Returns an empty dictionary if the file does not exist.
- Return type:
dict
stt_align_transcription
- multivoice.lib.stt_align_transcription.align_transcription(full_transcript, audio_waveform, device, batch_size, info)[source]
Perform forced alignment on a given audio waveform using a pre-defined transcript.
- Parameters:
full_transcript (str) – The transcription of the audio.
audio_waveform (np.ndarray) – The audio waveform as a NumPy array.
device (str) – The device to run the model on, e.g., “cpu” or “cuda”.
batch_size (int) – The batch size for processing the audio.
info (object) – An object containing additional information such as the language.
- Returns:
A list of word timestamps corresponding to the aligned transcription.
- Return type:
list
stt_args
- multivoice.lib.stt_args.parse_arguments()[source]
Parse command-line arguments for the Speech-to-Text (STT) module.
This function sets up and parses command-line arguments using Python’s argparse library. It defines various options such as audio file, model name, language, device, and more, which are essential for configuring the behavior of the STT system.
- Returns:
An object containing all the parsed arguments.
- Return type:
Namespace
stt_config
- multivoice.lib.stt_config.create_config(output_dir)[source]
Creates and configures the configuration for speaker diarization.

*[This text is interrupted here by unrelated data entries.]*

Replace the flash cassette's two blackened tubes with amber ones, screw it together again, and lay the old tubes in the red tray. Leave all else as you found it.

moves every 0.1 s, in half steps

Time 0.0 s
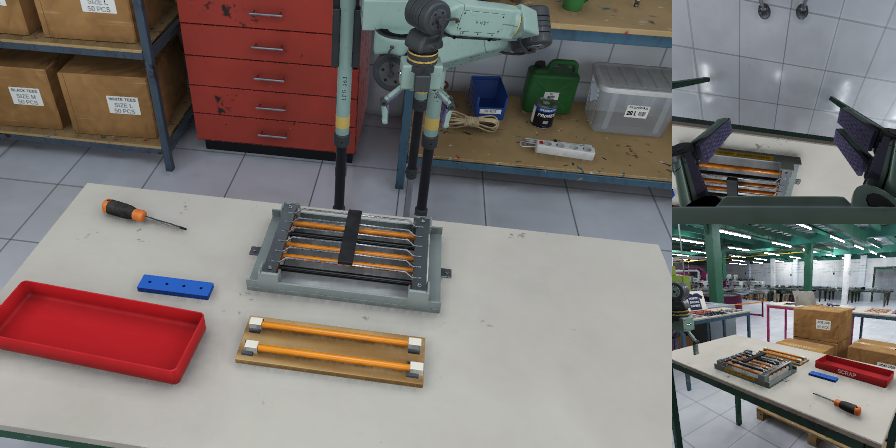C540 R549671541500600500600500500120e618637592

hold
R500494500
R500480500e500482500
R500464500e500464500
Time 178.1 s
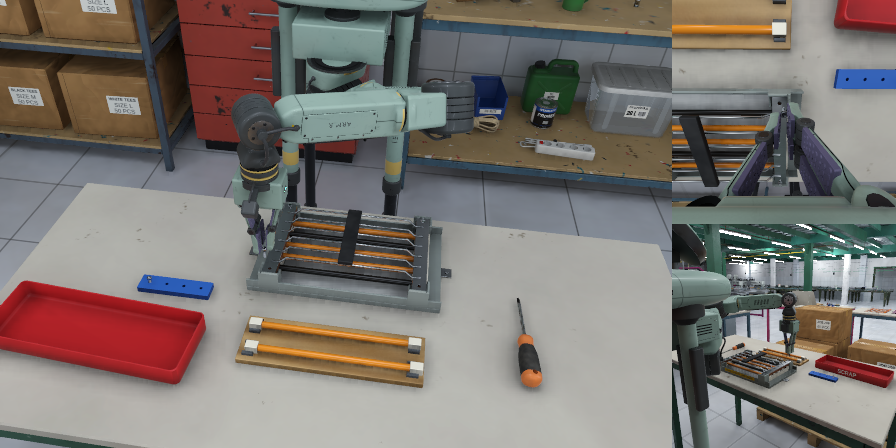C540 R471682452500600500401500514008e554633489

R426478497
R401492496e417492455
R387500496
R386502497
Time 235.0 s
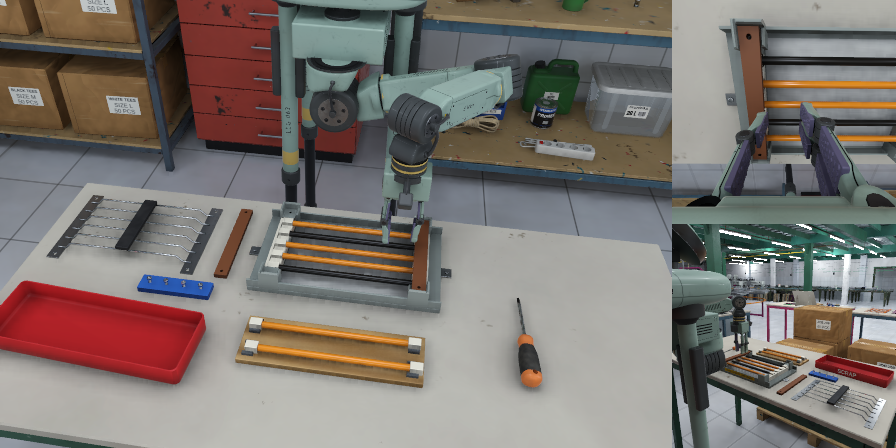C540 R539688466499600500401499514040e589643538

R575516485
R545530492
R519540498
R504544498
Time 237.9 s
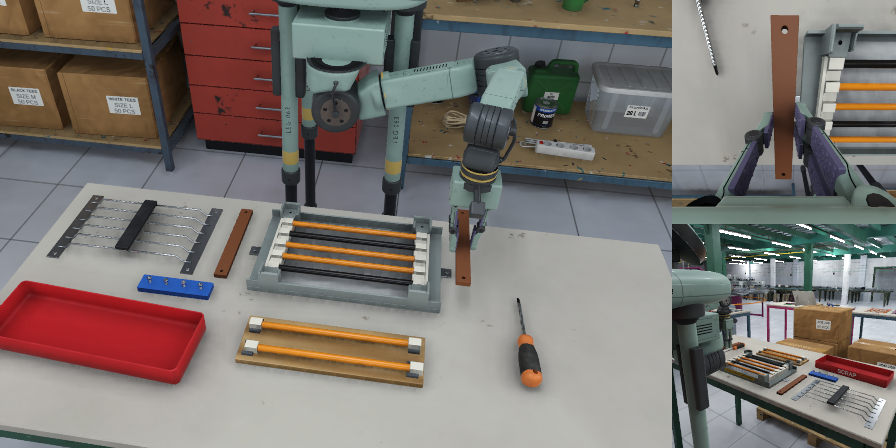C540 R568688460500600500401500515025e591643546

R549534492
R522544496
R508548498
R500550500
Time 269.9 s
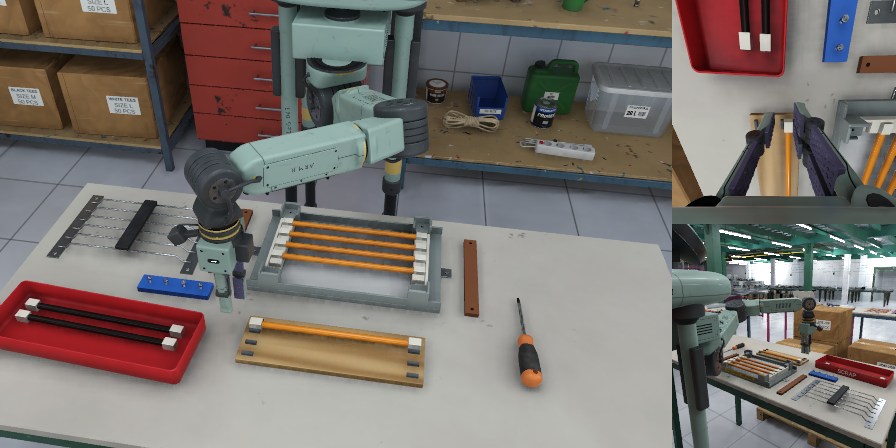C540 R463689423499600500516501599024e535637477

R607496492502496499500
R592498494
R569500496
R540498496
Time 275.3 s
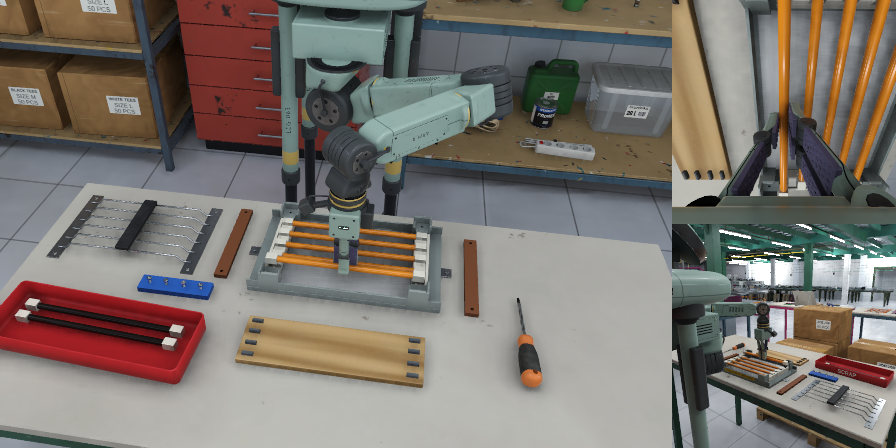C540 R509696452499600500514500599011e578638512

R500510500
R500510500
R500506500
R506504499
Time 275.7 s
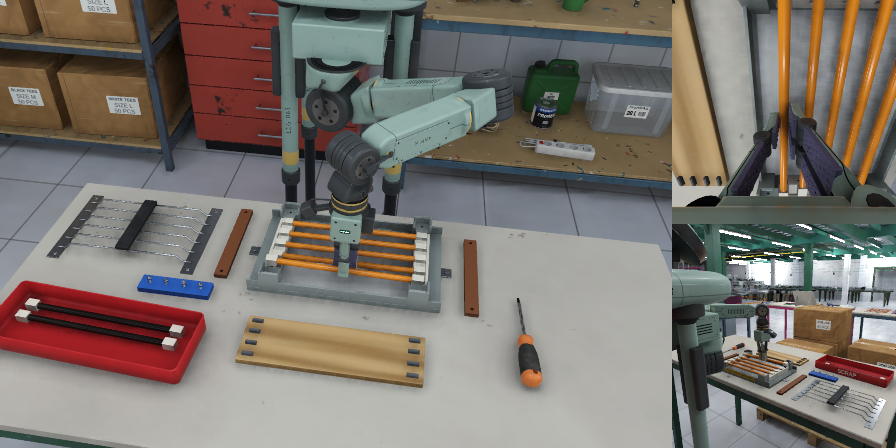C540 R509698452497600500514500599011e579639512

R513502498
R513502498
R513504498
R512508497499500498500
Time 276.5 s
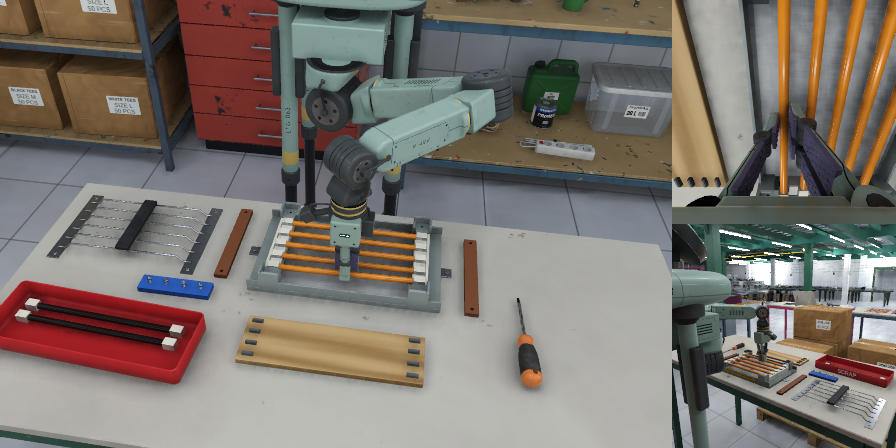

This function sets up necessary directories, and modifies the configuration with specific parameters for audio processing and diarization.
- Parameters:
output_dir (str) – The directory where configuration files and processed data will be stored.
- Returns:
A configuration object containing all necessary settings for speaker diarization.
- Return type:
OmegaConf.DictConfig
stt_diarize_audio
- multivoice.lib.stt_diarize_audio.diarize_audio(temp_path, device)[source]
Diarizes the audio to identify speaker turns.
- Parameters:
temp_path (str) – The path where temporary files will be stored.
device (str) – The device to use for processing (‘cpu’ or ‘cuda’).
- Returns:
A list of lists containing start time, end time, and speaker ID for each identified segment.
- Return type:
list
stt_langs
- multivoice.lib.stt_langs.process_language_arg(language: str, model_name: str)[source]
Process the language argument to make sure it’s valid and convert language names to language codes.
Parameters: - language (str): The name or code of the language. - model_name (str): The name of the model being used.
Returns: - str: The processed language code.
Raises: - ValueError: If the provided language is not supported.
stt_process_audio
- multivoice.lib.stt_process_audio.process_audio(args, temp_path)[source]
Process the input audio to generate speaker-segment mapping with timestamps and transcriptions.
- Parameters:
args (Namespace) – Command line arguments parsed by argparse.
temp_path (str) – Temporary directory path for intermediate files.
- Returns:
- A list of dictionaries, each representing a sentence segment with its start time,
end time, transcription, and speaker ID.
- Return type:
list
stt_punctuation
- multivoice.lib.stt_punctuation.get_first_word_idx_of_sentence(word_idx, word_list, speaker_list, max_words)[source]
Finds the index of the first word in a sentence based on speaker continuity and punctuation.
- Parameters:
word_idx (int) – The current word index.
word_list (list) – A list of words.
speaker_list (list) – A list of speakers corresponding to each word.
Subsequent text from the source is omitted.